The strategy includes $2.3 billion in funding in the region over the next five years, all while strengthening security and intelligence networks, deploying additional military assets, investing in cybersecurity infrastructure and diversifying Canada’s trade opportunities in the region.
The plan is “a comprehensive one,” according to a former Canadian ambassador to China, and it sends a “tough” message to China, said Guy Saint-Jacques.
But he noted that a lot will remain to be seen in the “details on the implementation.”
Plan is 'long overdue' but experts are optimistic
Goldy Hyder, president and CEO of the Business Council of Canada, said the strategy is a sign that “good things come to those who wait.”
“This is a good thing,” he said of the strategy, adding that it’s also “long overdue.”
One of the most important signals that the government is serious about the promises it laid out in the strategy is the amount of money Canada has earmarked to put the strategy in place, according to both Hyder and Saint-Jacques.
“What I’ve seen in there is content-rich, and it’s backed up by dollars. So the intentions are pure,” Hyder said.

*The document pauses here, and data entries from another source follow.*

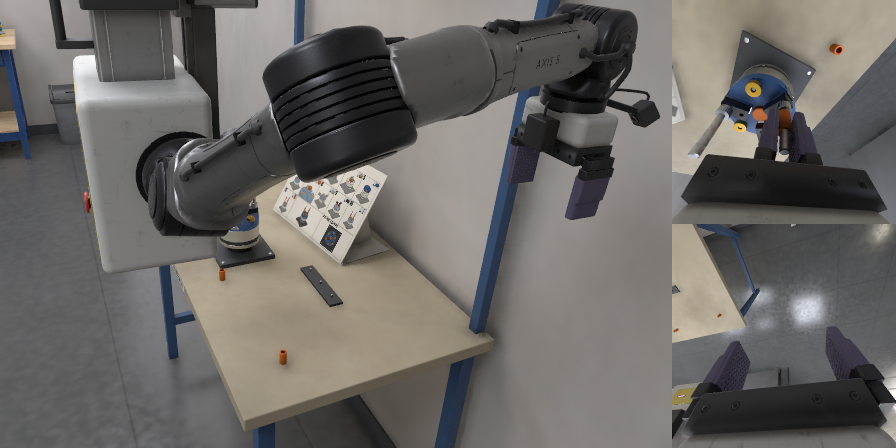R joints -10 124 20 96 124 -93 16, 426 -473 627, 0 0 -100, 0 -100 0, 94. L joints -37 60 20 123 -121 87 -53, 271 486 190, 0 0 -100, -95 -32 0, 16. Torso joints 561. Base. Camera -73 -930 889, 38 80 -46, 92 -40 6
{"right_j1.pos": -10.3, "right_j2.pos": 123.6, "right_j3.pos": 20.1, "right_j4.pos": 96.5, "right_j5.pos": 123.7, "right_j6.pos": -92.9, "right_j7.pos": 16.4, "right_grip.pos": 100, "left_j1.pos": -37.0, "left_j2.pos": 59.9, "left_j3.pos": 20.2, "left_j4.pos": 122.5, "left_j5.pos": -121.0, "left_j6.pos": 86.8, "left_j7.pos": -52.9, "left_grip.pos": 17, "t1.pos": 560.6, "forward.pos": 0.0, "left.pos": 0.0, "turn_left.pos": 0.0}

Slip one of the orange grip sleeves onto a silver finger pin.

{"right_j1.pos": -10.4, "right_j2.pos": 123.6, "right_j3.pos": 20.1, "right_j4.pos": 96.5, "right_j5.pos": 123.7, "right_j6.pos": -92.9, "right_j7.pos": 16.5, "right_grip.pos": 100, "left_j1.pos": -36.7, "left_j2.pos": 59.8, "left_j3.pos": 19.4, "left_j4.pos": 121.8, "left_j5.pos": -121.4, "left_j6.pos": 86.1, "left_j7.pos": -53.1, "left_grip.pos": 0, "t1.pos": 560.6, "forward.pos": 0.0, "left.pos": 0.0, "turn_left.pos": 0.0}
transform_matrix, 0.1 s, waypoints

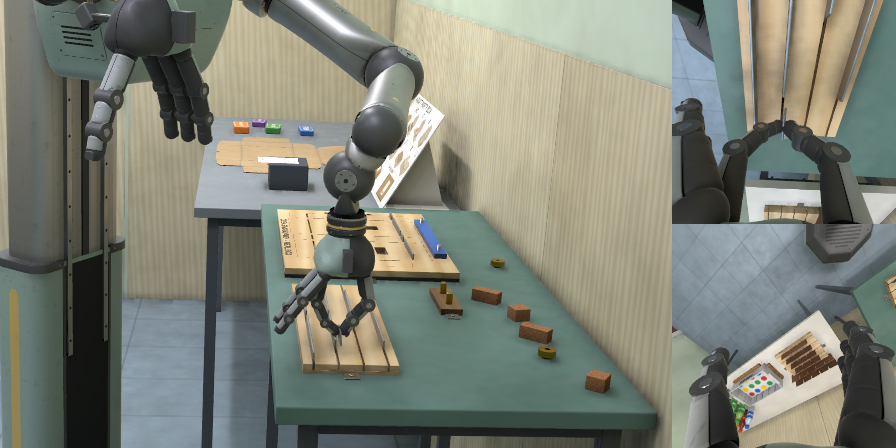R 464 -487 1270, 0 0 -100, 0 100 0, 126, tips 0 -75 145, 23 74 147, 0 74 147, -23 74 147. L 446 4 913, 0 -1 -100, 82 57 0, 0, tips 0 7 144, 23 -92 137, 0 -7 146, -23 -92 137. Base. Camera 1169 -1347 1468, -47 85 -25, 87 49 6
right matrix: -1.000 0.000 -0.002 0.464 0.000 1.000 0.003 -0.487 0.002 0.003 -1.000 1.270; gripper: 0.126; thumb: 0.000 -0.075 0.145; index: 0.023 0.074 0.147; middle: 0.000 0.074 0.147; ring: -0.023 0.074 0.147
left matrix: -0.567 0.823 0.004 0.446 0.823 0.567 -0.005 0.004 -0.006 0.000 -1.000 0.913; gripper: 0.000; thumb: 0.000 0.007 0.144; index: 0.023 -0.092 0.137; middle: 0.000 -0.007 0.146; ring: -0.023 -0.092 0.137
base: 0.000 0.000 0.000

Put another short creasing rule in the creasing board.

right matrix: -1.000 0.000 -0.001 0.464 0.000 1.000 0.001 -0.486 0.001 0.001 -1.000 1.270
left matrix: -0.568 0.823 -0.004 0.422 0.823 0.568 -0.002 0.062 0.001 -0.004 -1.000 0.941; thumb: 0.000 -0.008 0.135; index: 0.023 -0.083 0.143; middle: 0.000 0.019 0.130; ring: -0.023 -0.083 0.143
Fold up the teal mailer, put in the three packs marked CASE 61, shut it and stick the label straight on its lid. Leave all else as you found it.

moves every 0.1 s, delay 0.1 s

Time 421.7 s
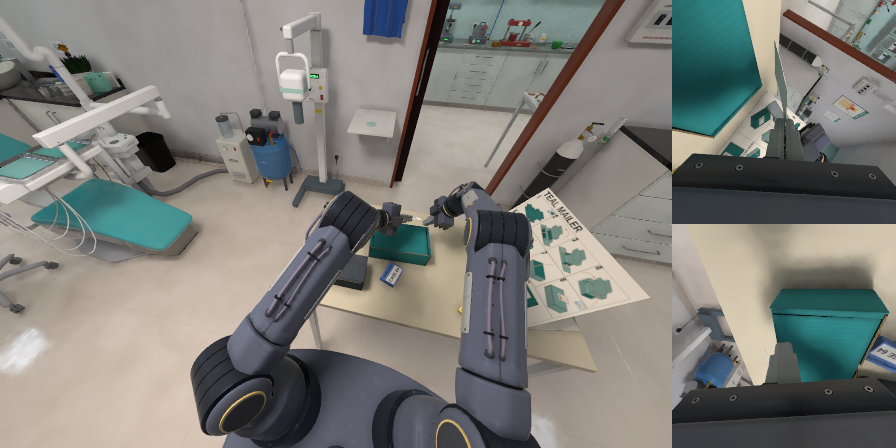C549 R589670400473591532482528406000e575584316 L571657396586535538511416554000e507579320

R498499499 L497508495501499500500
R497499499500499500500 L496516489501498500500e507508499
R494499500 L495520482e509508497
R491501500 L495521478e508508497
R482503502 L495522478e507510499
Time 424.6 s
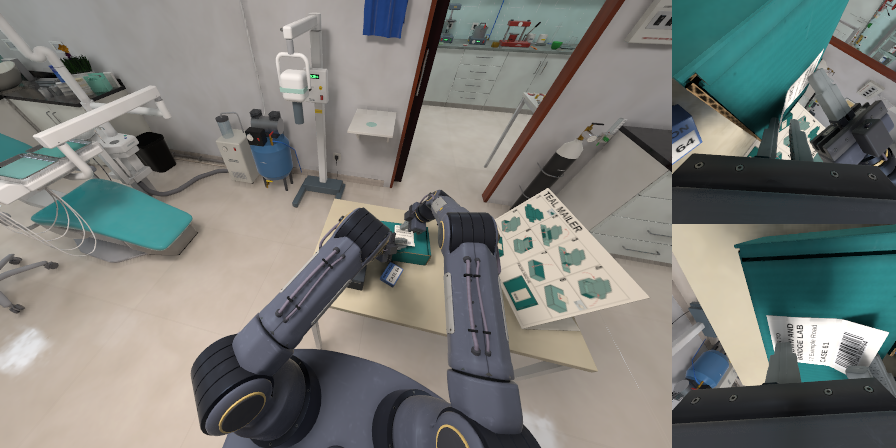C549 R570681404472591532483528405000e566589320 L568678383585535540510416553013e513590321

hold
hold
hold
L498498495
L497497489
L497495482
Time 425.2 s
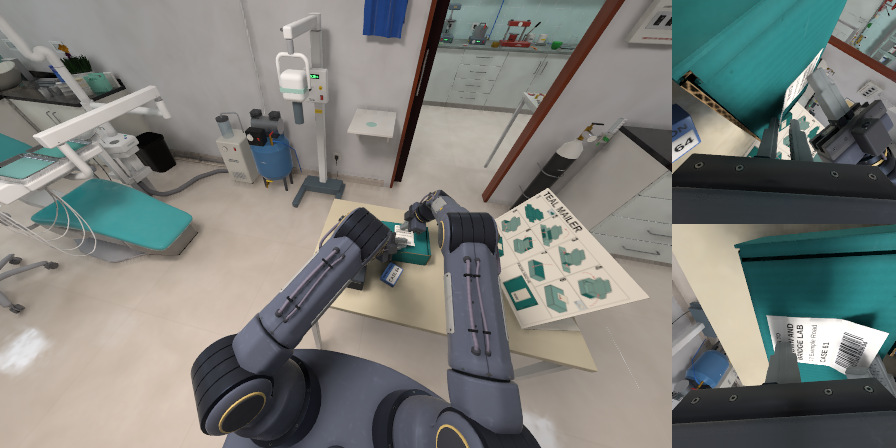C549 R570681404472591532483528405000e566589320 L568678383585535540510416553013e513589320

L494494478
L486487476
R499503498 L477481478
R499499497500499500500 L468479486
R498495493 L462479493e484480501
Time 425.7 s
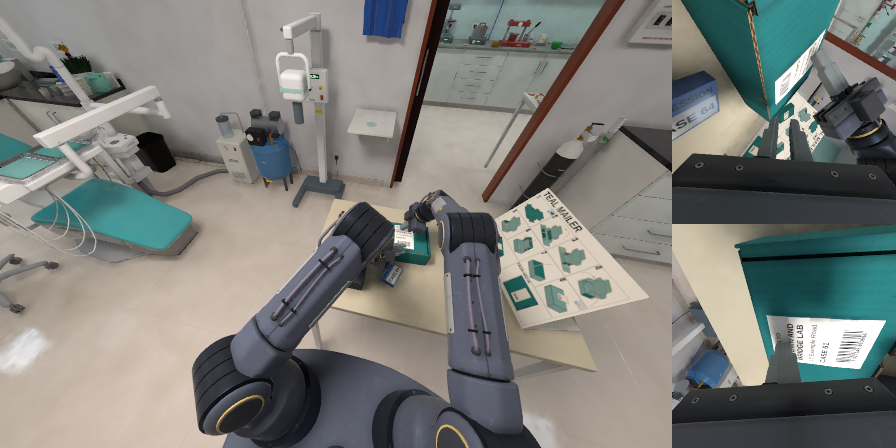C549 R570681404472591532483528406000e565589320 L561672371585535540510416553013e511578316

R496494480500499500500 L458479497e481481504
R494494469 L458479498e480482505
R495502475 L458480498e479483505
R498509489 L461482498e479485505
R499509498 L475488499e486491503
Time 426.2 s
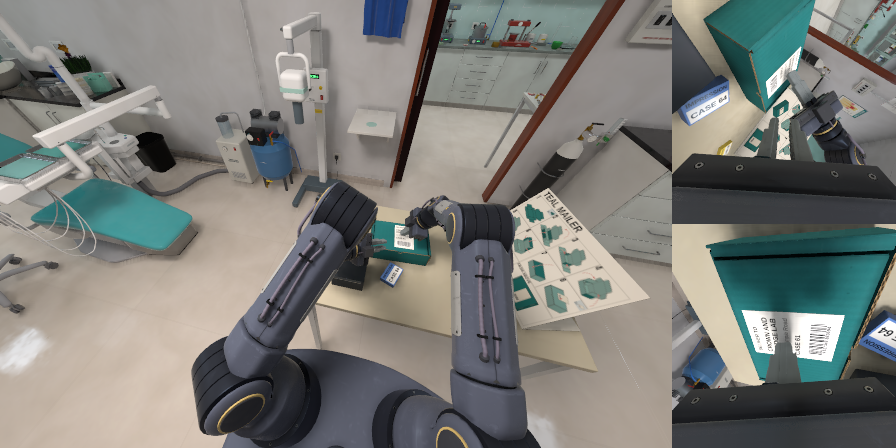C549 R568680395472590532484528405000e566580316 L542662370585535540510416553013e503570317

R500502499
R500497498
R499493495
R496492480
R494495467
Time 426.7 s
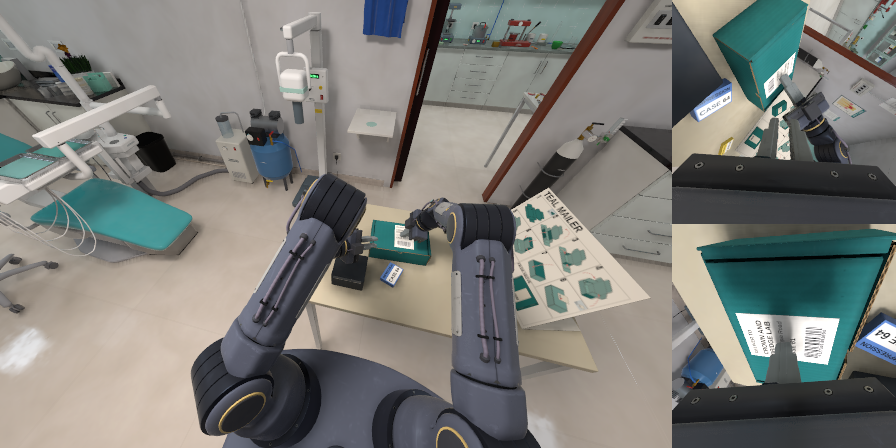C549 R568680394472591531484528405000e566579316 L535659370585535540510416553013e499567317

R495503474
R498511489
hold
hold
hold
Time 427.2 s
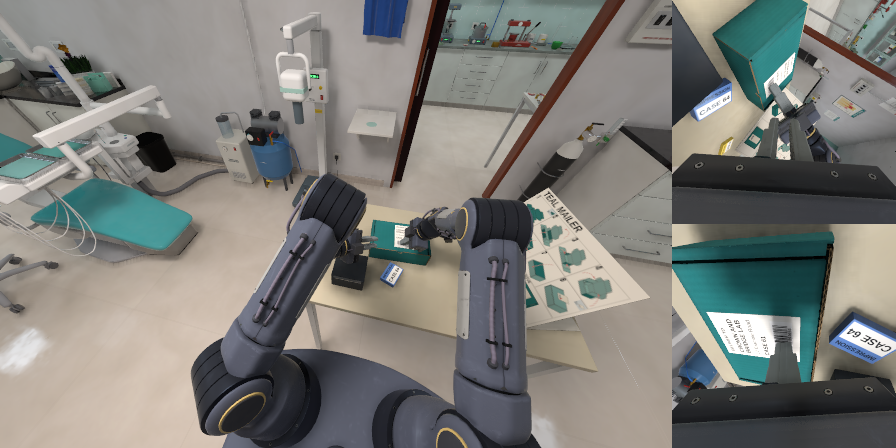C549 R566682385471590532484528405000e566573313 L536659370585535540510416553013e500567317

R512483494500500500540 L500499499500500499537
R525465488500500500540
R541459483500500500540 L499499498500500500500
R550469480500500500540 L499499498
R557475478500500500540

The planned $2.3-billion funding over the next five years “confirms that the government is serious about implementing this strategy,” Saint-Jacques said.
Those billions will be invested immediately as a “down payment” to start implementing the strategy, Joly said. Some of the promises, including an extra frigate, could come with an additional hefty price tag.
If the government intends to procure a new frigate rather than repurpose one in the existing fleet, that purchase alone could cost Canada billions, based on previous procurement figures.
In addition to deploying military assets to the region, investing in domestic and regional cybersecurity infrastructure, and bolstering Canada’s contributions to the global intelligence alliances, the strategy plans to grow economic ties with India and in southeast Asia.
Existing ties with Japan and South Korea are also supposed to be further strengthened under the plan, and a new Indo-Pacific Trade Representative will be appointed to advance Canada’s relationship with the region.
“If all politics is local, so too is all business,” Hyder said of the new trade representative appointment.
“And so to have actual resources on the ground who understand how local markets work, what the nuances are, what the sensitivities are, what the right thing to do is versus the wrong thing to do is, frankly, saves dollars.”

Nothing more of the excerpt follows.